“What does it mean to be a good citizen? A good member of a family? In A Good American, George considers both questions with humor, compassion, and grace. A beautifully written novel, laced with history and music.” —Emily St. John Mandel, author of Station Eleven
- A Library Journal Best Book of the Year
- Named one of the Best Books of 2012 by Bookpage Magazine
- #1 Pick for Indie Next List, February 2012.
- Amazon “Best Books of the Month” List February 2012
- Barnes & Noble Discover Pick, Spring 2012
- Barnes & Noble Top Staff Pick for Fiction, February 2012
- Midwest Connection Pick, February 2012
- #1 “Title to Pick Up Now” for O Magazine, February 2012
- “Top 2012 Summer Read” for NPR’s Morning Edition
- Costco Buyer’s Pick, February 2013
Here’s a short movie about the book. (I know it says the thing can’t be played but if you click the link, you’ll go to the website.)
A Good American is a story of immigrant hope.
Set in a fictional Midwestern town and spanning more than a century, the novel tells the story of three generations of the Meisenheimer family. Beginning with an improbable love affair ignited by the power of song, the story follows an unorthodox young couple as they flee to America in search of a new life together. Their new home, Beatrice, Missouri, is filled with unforgettable characters: a jazz trumpeter from the Big Easy who cooks a mean gumbo, a teenage boy trapped in the body of a giant, a pretty schoolteacher who teaches more than just music, a minister who believes he has witnessed the second coming of Christ, and a malevolent, bicycle-riding dwarf.
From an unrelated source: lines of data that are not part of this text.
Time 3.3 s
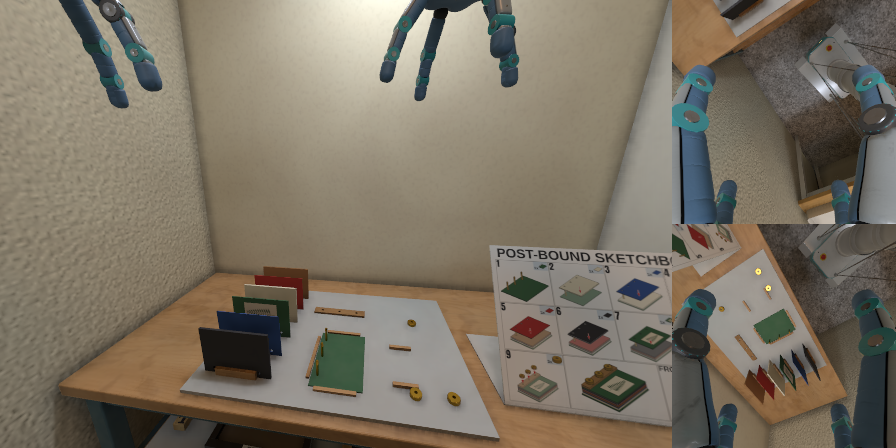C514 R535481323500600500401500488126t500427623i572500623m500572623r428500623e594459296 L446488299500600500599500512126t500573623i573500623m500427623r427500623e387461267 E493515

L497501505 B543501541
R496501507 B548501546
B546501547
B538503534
From bare-knuckle prizefighting and Prohibition to sweet barbershop harmonies and the Kennedy assassination, and beyond, the family is caught up in the sweep of history. Each new generation discovers afresh what it means to be an American, and in the process they sometimes finds out more about themselves than they had bargained for.
Poignant, funny, and heartbreaking, A Good American is a novel about being an outsider – in your country, in your hometown, and sometimes in your own family. It is a universal story about the families we create and places we call home.